Grading of the project will take into account the following:

  • Content - What is the quality of research and/or policy question and relevancy of data to those questions?
  • Correctness - Are statistical procedures carried out and explained correctly?
  • Writing and Presentation - What is the quality of the statistical presentation, writing, and explanations?
  • Creativity and Critical Thought - Is the project carefully thought out? Are the limitations carefully considered? Does it appear that time and effort went into the planning and implementation of the project?

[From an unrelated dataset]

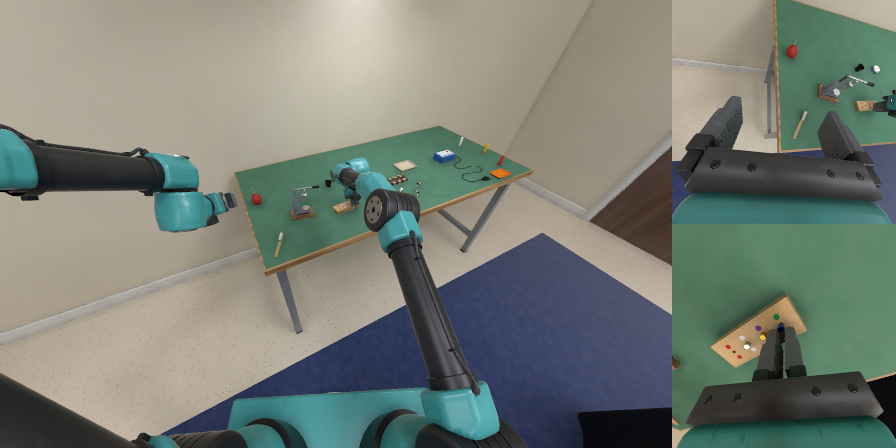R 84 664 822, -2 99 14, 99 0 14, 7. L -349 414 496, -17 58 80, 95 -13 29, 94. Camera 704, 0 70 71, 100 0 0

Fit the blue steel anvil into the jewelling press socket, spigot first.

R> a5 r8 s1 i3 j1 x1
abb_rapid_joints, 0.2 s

A general breakdown of scoring is as follows:

  • 90%-100%: Outstanding effort. Student understands how to apply all statistical concepts, can put the results into a cogent argument, can identify weaknesses in the argument, and can clearly communicate the results to others.
  • 80%-89%: Good effort. Student understands most of the concepts, puts together an adequate argument, identifies some weaknesses of their argument, and communicates most results clearly to others.
  • 70%-79%: Passing effort. Student has misunderstanding of concepts in several areas, has some trouble putting results together in a cogent argument, and communication of results is sometimes unclear.
  • 60%-69%: Struggling effort. Student is making some effort, but has misunderstanding of many concepts and is unable to put together a cogent argument. Communication of results is unclear.
  • Below 60%: Student is not making a sufficient effort.

Late work policy

There is no late work accepted on this project. Be sure to turn in your work early to avoid any technological mishaps.